Ihre schlimmsten Befürchtungen wurden wahr. Das dreigängige Menü bestand aus einem Süppchen, das wenig mehr war als gewürztes Wasser, gekochtem Gemüse als Hauptgang und Kompott als Hauch eines Nachtisches. Himmel, ihre Zähne hatte sie doch noch! Schon jetzt sehnte sie sich danach, einfach mal herzhaft in etwas hineinzubeißen.

Lissi war sehr still geworden, das Gespräch verlief eher schleppend. Klar, Lissi fühlte sich schuldig! Gut so, fand Irmi. Ihre Nachbarin murmelte, dass sie gleich ins Bett gehe, weil sie doch gestern noch eine Problemgeburt im Stall gehabt habe und die ganze Nacht wach gewesen sei.

Nun, Irmi war nicht böse um die frühe Schlafenszeit und ruhte trotz ihres Grants gut und traumlos. Plötzlich ertönte von irgendwoher ein schauerliches Geräusch. Felswände schienen einzustürzen, und eine Sirene heulte grauenvoller als alles, was je an ihr Ohr gedrungen war.

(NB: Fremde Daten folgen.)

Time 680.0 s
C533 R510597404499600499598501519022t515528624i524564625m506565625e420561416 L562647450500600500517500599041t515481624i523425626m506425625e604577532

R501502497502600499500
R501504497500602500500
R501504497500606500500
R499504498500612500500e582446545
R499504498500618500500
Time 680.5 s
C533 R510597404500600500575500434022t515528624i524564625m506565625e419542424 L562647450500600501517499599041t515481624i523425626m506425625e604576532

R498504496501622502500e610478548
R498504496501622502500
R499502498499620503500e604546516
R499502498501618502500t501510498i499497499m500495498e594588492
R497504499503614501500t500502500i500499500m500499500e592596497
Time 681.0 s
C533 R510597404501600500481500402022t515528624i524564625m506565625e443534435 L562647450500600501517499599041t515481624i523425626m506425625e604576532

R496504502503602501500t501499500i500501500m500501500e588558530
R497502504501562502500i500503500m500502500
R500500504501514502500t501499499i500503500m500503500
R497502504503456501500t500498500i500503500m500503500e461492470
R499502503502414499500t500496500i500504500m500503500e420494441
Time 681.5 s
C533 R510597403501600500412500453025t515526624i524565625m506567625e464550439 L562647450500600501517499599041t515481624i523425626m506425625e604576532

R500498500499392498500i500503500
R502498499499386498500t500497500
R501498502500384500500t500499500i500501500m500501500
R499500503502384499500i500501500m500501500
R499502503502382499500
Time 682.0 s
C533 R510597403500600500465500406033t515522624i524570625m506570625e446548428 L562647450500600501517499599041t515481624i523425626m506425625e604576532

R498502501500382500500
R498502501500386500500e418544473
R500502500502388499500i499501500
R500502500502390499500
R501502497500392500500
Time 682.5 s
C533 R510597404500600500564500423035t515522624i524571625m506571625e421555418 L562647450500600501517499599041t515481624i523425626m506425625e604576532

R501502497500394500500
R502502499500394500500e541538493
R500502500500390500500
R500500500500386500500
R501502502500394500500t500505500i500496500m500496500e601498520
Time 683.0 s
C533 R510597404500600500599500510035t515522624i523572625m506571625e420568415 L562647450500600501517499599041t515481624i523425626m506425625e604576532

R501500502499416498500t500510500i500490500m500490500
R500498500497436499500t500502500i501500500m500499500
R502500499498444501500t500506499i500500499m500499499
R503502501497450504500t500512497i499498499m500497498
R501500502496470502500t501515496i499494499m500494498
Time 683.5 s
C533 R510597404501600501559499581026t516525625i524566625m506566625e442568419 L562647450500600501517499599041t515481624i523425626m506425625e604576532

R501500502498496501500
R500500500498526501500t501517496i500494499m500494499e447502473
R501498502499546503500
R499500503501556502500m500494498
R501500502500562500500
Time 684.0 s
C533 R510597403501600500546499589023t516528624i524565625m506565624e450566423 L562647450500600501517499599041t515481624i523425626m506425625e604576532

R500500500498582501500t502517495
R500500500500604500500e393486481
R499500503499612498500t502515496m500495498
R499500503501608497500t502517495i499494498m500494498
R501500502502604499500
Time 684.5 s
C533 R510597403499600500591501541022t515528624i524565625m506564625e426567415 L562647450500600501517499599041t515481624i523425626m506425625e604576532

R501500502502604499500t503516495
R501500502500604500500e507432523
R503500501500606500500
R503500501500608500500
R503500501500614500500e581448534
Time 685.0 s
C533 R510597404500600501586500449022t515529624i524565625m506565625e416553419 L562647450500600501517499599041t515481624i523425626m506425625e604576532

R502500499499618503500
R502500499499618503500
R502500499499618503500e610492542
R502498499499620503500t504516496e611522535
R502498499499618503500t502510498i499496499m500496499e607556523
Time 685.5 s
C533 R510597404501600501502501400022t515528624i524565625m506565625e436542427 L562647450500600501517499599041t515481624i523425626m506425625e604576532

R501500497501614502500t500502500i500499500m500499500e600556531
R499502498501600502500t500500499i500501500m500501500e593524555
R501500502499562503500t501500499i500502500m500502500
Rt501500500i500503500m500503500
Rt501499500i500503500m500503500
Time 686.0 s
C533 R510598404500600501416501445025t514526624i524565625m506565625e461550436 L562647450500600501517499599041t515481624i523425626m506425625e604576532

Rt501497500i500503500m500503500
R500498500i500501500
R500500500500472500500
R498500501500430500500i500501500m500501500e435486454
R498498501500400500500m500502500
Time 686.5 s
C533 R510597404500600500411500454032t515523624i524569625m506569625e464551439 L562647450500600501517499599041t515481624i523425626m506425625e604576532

Sie brauchte einen Moment, um sich zu orientieren. Das Geräusch kam von einem Radiowecker und war so laut, dass es die gesamte Unterwelt geweckt hätte. Hektisch hieb Irmi auf einige Tasten ein, doch das Gerät dröhnte weiter. Mit einem jähen Sprung aus dem Bett erreichte sie die Stromzufuhr und entriss dem Ding den Saft. Leider hing nun auch die halbe Steckdose aus der Wand.

Irmis Herz raste. Dass es nun auch noch klopfte und jemand etwas von Tee flötete, der draußen stehe, gab ihr den Rest. Sie hatte, bevor sie den Wecker so rüde vom Strom getrennt hatte, einen Blick darauf geworfen. Es war halb vier Uhr in der Früh, da stand nicht mal ein Landwirt auf!

Gestern bei der Einführung hatten sie das nun folgende Horrorszenario bereits durchgesprochen: Irmis schlafwarme Haut wurde in feuchte Tücher gewickelt, damit der Körper gegen die Kälte mit einer gesteigerten Durchblutung anheizte. Wärmflaschen im Rücken, an den Füßen und auf dem Bauch trieben den Schweiß zusätzlich aus allen Poren. Die anschließende Schnürung war am schlimmsten. Da durfte man wirklich nicht klaustrophobisch sein. Und von wegen wohlig warme Hülle. Irmis Tüchergefängnis heizte sich nicht auf. Sie fror. Ziemlich lange. Bis sie um Hilfe rief und ihr erklärt wurde, dass ihr Körper eben noch ganz falsch reagiere. Einen bedauernden Blick hatte ihr die Packerin zugeworfen und versichert, dass sie mit zunehmender Entgiftung auch normaler reagieren werde. Normaler?

Immerhin schlief Irmi im Wickel wieder ein und zog sich, nachdem sie entwickelt worden war, nochmals in ihr Bett zurück. Gut, das Frühstück war ja auch nicht der Rede wert, ebenso wenig wie das Mittagessen. Nachdem sie und Lissi sich wirklich nicht für Nordic Walking hatten erwärmen können, hatte man ihnen den Ponyhof empfohlen. Zum Fünf-Uhr-Tee.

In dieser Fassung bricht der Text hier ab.